How read h5ad file with seurat package

Introduction

H5ad files were uploaded as available data in some paper of scRNA. But I always analysis scRNA data by seurat package in R. As we known, there is a function named Read10X_h5 for reading filtered matrix in seurat package. But seurat package does not include any function to read h5ad file, which were from pipeline of scanpy.So some command is needed to solve this problem.

Code exmaple

Installation of reticulate and renv,intall needed package of R and python

# Install renv
install.packages("renv")

#We can then ask {renv} to create an environment for us:
renv::init()

#Install {reticulate} package installed in our new renv environment:
renv::install("reticulate")

#We also want to use a Python environment:
renv::use_python()

#install the R packages used during this tutorial:
pkgs <- c(
    "renv",
    "reticulate",
    "png",
    "ggplot2",
    "BiocManager",
    "Seurat"
)

bioc_pkgs <- c(
    "SingleCellExperiment",
    "scater",
    "multtest"
)

# If you are using an {renv} environment
renv::install(pkgs)
# Install Bioconductor packages
BiocManager::install(bioc_pkgs, update = FALSE)
py_pkgs <- c(
    "scanpy",
    "python-igraph",
    "louvain"
)
reticulate::py_install(py_pkgs)

# This records the changes you have made so they can be restored later if necessary
# When you load R in same work path, this enviroment will be restored automatically .
renv::snapshot()

Load needed packge and data

library(Seurat)
library(data.table)
library(reticulate)
library(renv)
library(ggplot2)

Read scanpy model

sc <- import("scanpy")
setwd("/home/hxzk/project/Qu/Heart/")

Read read h5ad file by scanpy model

annData = sc$read_h5ad("data/figshare_8273102/Heart_droplet.h5ad")

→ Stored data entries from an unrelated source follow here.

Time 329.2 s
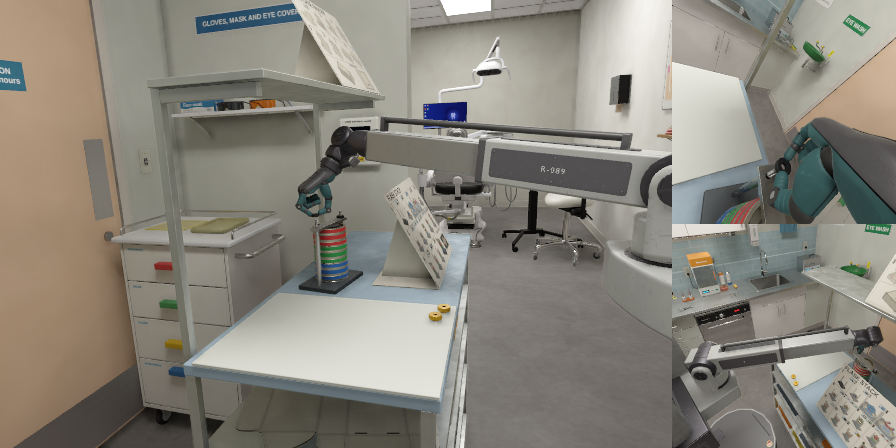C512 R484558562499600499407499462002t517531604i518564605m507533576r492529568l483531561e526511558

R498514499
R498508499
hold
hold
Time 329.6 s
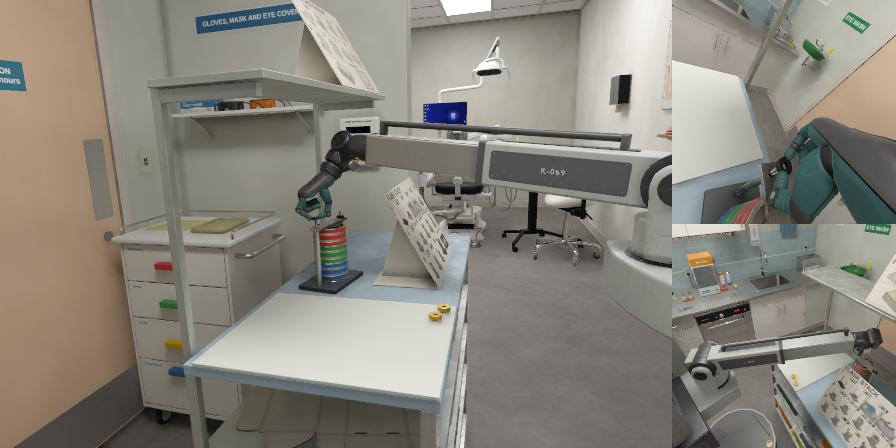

Create seurat object from h5ad data

# Create seurat object
exprs <- t(data.matrix(annData$X))
colnames(exprs) <- annData$obs_names$to_list()
rownames(exprs) <- annData$var_names$to_list()
# Create the Seurat object
seurat <- CreateSeuratObject(exprs)
# Set the expression assay
seurat <- SetAssayData(seurat, "data", exprs)
# Add observation metadata
seurat <- AddMetaData(seurat, annData$obs)
# Zscore normalization if we need
norm_expr <- apply(exprs, 2, function(x) (x - mean(x))/sd(x))
# Add fetaure metadata
seurat[["RNA"]][["n_cells"]] <- annData$var["n_cells"]
# Add embedding
embedding <- annData$obsm["X_umap"]
rownames(embedding) <- annData$obs_names$to_list()
colnames(embedding) <- c("umap_1", "umap_2")
seurat[["umap"]] <- CreateDimReducObject(embedding, key = "umap_")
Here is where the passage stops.